When people are living under a government that wields totalitarian-like powers, it is in their interests to have nice people wielding such powers. At the risk of belaboring the obvious, if people have to live under a dictatorship, including a democratically elected one, they’re better off with a nice dictator rather than a nasty one. Hayek writes:
No doubt an English “fascist” system would greatly differ from the Italian or German models; no doubt if the transition were effected without violence, we might expect to get a better type of leader. And if I had to live under a fascist system I have no doubt that I would rather live under one run by Englishmen than under one run by anybody else.
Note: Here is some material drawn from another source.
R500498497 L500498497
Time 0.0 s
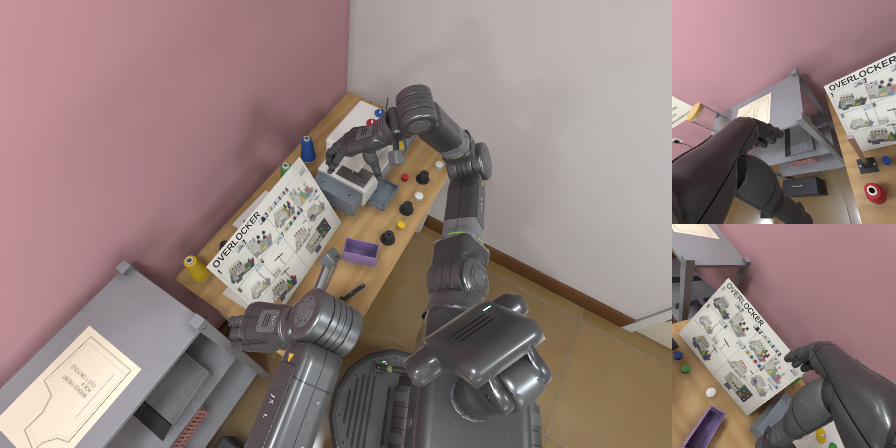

Yet all this does not mean that, judged on our present standards, a British fascist system would in the end prove so very different or much less intolerable than its prototypes.
The big problem facing the American people in the 2016 presidential race is that both of their presidential candidates are not very nice people. In fact, they are both very nasty, vicious people. That’s really what’s creating anxiety for Americans. Having brought into existence a government with dictatorial powers over them, it is dawning on them that, either way, they are about to end up with a very nasty, vicious person wielding those dictatorial powers over them.